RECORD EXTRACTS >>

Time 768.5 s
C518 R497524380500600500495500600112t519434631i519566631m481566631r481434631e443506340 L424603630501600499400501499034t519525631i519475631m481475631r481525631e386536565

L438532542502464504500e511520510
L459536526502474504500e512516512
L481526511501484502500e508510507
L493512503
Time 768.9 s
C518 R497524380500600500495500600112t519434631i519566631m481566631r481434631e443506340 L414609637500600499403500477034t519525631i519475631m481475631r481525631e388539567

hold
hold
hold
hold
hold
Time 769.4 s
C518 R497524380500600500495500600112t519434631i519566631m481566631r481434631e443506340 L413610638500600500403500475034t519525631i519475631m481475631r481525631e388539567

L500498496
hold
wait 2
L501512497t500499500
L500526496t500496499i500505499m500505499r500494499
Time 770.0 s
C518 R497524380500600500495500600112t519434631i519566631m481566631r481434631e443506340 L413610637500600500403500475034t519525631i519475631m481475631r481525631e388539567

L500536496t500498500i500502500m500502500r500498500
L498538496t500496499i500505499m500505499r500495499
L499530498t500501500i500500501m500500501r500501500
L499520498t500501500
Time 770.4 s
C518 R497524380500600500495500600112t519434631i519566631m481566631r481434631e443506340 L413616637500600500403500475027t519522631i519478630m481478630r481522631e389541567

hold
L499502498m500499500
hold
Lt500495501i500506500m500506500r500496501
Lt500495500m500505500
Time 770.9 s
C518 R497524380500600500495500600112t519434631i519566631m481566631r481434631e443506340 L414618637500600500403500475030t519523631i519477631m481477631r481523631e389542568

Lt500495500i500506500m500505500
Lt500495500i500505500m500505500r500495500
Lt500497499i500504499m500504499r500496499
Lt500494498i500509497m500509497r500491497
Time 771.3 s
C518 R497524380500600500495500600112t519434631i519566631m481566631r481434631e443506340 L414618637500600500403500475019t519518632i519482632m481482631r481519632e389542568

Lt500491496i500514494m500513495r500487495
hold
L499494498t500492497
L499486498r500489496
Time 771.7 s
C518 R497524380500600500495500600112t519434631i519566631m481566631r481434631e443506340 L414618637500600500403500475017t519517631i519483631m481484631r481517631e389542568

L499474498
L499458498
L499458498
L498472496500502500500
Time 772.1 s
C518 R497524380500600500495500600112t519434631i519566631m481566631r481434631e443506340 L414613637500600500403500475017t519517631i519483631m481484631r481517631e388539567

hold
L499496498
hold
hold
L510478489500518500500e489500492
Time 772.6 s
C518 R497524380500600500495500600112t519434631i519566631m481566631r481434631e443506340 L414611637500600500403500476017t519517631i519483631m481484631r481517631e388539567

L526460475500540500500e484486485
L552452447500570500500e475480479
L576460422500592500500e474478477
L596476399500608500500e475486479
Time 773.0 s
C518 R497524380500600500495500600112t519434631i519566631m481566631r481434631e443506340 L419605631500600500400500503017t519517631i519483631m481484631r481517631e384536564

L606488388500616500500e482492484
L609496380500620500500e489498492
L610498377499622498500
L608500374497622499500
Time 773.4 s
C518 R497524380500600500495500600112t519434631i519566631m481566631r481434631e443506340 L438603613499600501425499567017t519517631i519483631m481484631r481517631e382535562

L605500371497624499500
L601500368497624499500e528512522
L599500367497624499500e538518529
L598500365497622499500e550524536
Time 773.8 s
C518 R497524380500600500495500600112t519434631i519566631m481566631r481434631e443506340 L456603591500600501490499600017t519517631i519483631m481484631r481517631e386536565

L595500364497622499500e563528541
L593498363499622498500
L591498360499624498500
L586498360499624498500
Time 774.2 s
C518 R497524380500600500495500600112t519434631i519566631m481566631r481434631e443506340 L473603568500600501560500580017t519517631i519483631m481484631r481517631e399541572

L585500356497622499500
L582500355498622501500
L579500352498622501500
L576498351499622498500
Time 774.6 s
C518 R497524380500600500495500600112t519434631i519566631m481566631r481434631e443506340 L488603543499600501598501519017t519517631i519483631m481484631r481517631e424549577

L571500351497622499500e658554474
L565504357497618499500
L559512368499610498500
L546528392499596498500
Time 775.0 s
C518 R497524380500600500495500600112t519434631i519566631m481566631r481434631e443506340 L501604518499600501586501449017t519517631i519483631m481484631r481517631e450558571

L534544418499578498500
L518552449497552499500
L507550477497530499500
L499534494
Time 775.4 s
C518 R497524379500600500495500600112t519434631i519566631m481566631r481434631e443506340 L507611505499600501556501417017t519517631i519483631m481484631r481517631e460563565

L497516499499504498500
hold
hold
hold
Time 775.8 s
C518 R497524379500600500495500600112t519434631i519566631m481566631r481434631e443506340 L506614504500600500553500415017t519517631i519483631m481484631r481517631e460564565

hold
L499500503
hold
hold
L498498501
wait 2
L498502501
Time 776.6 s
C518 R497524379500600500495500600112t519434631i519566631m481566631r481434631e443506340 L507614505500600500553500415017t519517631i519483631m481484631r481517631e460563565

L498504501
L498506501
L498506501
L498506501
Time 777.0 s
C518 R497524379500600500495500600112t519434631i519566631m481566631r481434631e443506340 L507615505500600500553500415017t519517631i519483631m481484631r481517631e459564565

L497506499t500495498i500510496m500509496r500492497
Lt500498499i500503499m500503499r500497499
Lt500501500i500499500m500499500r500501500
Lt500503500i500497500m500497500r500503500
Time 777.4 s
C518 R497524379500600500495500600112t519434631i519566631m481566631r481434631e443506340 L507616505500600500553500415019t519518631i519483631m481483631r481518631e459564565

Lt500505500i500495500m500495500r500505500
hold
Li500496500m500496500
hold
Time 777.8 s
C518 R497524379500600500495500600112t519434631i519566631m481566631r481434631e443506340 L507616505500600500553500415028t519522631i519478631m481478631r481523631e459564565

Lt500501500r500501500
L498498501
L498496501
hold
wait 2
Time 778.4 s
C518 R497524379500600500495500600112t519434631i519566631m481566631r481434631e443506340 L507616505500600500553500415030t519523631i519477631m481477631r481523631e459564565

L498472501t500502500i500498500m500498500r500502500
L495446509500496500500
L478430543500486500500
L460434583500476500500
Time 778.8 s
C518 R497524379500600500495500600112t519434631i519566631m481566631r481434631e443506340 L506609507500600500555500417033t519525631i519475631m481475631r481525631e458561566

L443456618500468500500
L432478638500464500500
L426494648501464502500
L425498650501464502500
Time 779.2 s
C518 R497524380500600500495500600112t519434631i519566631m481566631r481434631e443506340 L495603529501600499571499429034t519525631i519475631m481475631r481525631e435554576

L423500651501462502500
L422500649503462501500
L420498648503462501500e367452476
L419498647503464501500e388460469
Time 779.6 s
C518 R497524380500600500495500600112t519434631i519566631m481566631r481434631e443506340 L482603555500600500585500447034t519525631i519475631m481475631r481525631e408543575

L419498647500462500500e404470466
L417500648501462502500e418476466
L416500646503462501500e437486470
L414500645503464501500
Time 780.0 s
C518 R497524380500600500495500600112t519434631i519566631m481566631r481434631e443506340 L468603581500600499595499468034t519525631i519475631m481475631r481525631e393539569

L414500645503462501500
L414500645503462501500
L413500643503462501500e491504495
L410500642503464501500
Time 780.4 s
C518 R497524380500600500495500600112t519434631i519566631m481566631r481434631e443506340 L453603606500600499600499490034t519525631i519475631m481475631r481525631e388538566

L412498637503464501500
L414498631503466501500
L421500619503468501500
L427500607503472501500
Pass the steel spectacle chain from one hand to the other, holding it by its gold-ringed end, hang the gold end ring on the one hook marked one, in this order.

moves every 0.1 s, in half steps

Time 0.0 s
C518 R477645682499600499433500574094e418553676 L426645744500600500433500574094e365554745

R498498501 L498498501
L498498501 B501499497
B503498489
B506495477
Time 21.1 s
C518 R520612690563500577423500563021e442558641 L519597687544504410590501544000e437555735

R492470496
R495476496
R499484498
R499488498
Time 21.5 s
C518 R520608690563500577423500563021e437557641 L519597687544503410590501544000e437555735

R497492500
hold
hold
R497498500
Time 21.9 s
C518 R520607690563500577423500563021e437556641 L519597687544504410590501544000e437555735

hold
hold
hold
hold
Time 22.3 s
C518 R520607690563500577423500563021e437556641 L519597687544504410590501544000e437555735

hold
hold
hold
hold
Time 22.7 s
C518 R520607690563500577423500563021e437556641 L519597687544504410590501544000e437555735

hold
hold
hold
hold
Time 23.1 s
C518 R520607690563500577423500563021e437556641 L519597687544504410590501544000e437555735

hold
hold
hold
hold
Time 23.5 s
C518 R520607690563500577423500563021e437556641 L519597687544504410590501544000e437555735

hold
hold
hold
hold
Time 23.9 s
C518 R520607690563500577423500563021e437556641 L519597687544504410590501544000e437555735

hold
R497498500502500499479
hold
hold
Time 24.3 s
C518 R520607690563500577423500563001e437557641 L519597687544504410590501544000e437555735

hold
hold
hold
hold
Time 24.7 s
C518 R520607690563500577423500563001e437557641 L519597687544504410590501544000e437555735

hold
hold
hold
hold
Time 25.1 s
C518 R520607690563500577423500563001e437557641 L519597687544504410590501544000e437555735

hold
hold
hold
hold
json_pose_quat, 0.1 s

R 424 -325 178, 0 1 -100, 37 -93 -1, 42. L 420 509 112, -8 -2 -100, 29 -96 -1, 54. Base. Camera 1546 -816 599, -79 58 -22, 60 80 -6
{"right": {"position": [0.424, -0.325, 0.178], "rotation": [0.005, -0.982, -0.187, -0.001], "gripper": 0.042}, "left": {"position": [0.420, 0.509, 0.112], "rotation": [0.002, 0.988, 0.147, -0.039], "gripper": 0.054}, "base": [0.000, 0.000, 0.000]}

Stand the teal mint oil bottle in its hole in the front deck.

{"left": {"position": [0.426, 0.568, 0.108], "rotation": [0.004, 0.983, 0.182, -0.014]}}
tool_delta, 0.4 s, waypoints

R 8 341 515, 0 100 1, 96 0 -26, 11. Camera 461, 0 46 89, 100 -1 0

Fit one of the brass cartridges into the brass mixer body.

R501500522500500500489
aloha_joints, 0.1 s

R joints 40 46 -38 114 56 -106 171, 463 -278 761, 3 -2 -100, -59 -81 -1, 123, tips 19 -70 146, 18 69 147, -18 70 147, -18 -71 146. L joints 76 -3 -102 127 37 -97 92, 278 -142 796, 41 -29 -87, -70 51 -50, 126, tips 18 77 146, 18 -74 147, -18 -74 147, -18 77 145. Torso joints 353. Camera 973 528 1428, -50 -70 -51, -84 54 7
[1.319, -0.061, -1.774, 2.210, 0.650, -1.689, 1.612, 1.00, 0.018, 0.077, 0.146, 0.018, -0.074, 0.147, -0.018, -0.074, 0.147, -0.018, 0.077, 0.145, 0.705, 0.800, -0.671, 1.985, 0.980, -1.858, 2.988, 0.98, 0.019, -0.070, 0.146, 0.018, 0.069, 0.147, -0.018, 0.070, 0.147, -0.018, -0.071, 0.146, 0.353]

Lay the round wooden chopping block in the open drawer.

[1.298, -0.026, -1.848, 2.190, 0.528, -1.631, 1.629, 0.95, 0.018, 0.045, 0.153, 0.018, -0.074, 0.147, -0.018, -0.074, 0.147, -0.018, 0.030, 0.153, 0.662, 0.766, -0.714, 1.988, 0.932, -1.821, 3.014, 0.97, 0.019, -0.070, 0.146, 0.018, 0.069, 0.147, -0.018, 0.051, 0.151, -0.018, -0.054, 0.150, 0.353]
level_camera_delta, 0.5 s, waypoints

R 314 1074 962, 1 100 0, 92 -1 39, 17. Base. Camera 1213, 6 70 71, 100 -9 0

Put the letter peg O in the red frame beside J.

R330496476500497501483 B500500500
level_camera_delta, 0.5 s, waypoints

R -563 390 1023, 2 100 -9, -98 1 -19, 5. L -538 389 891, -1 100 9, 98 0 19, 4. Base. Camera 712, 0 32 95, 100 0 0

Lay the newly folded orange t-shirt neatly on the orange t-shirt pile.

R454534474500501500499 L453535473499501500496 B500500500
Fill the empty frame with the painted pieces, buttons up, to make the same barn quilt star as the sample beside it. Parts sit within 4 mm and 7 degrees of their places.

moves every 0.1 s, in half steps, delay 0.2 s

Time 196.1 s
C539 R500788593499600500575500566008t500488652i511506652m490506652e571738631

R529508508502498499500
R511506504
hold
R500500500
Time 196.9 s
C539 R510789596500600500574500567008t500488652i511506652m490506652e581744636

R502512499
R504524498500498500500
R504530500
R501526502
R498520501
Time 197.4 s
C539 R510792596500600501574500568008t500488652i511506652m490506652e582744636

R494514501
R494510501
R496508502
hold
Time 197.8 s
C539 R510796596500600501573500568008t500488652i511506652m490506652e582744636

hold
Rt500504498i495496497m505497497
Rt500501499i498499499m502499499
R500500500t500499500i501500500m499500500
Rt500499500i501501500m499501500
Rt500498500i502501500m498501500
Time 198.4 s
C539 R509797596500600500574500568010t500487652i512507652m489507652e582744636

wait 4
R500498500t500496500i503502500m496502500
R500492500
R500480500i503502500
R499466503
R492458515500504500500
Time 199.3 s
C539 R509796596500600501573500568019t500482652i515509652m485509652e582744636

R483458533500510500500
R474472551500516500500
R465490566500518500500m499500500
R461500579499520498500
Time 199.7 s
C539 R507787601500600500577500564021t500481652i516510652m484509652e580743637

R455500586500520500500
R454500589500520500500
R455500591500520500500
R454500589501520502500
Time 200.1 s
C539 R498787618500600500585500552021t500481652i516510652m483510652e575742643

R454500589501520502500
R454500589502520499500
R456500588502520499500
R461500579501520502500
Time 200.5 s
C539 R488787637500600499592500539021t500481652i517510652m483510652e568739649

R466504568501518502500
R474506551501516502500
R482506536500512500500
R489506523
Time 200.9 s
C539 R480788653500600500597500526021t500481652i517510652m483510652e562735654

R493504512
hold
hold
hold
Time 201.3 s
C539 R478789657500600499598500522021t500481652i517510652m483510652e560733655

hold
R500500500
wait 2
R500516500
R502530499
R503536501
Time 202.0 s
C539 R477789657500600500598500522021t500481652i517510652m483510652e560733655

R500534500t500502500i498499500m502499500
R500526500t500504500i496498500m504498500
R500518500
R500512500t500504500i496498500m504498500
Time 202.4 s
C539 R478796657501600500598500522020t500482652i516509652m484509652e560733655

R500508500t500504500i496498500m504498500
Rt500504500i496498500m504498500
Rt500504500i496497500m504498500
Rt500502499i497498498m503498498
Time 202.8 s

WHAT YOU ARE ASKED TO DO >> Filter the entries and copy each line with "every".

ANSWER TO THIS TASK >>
moves every 0.1 s, in half steps
moves every 0.1 s, in half steps, delay 0.2 s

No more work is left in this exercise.